4. Eiser betoogt dat de minister onvoldoende voortvarend werkt aan de overdracht, omdat de geplande overdracht van 13 januari 2025 aan de Duitse autoriteiten niet is doorgegaan en onduidelijk is waarom de overdracht niet is doorgegaan.
4.1.
De beroepsgrond slaagt niet.

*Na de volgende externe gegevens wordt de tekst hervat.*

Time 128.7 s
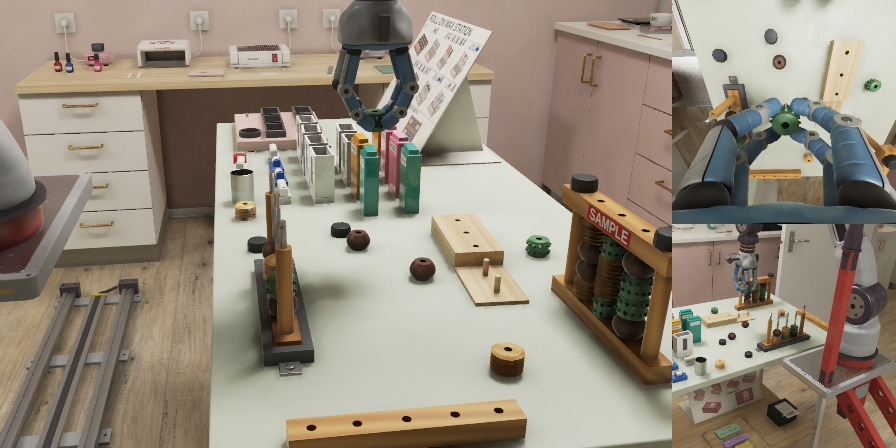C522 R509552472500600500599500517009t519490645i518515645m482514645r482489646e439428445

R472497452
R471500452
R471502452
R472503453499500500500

De minister heeft tijdens de zitting toegelicht dat de overdracht van 13 januari 2025 niet heeft kunnen doorgaan omdat de Duitse autoriteiten hadden aangegeven meer tijd nodig te hebben om de overdracht van eiser voor te bereiden. De minister heeft opnieuw een overdracht (met medische escorts) aangevraagd en deze overdracht staat gepland op 28 januari 2025. Naar het oordeel van de rechtbank werkt de minister daarmee voldoende voortvarend aan de overdracht van eiser.
Leidt ambtshalve toetsing tot een ander oordeel?
5. Los van de door eiser aangevoerde beroepsgronden, ziet de rechtbank in de door de minister en eiser verstrekte gegevens geen grond om te komen tot het oordeel dat aan de rechtmatigheidsvoorwaarden voor deze maatregel niet is voldaan. [5]

Conclusie en gevolgen

6. Het beroep is ongegrond. Daarom wordt ook het verzoek om schadevergoeding afgewezen. Voor een proceskostenveroordeling bestaat geen aanleiding.

Beslissing

De rechtbank:
- verklaart het beroep ongegrond;
- wijst het verzoek om schadevergoeding af.
Deze uitspraak is gedaan door mr. G.H.W. Bodt, rechter, in aanwezigheid van mr. D.M. Abrahams, griffier.
De uitspraak is uitgesproken in het openbaar en bekendgemaakt op:
Rechtsmiddel
Tegen deze uitspraak kan hoger beroep worden ingesteld bij de Afdeling bestuursrechtspraak van de Raad van State binnen één week na de dag van bekendmaking.

Voetnoten

1.Voor de gemachtigde zichtbaar als stuk 10 in het dossier.
2.Voor de gemachtigde zichtbaar als stuk 6 in het dossier.
3.Zie stuk 20.
4.ABRvS 5 januari 2018, ECLI:NL:RVS:2018:16.
5.Vergelijk HvJEU 8 november 2022, ECLI:EU:C:2022:858.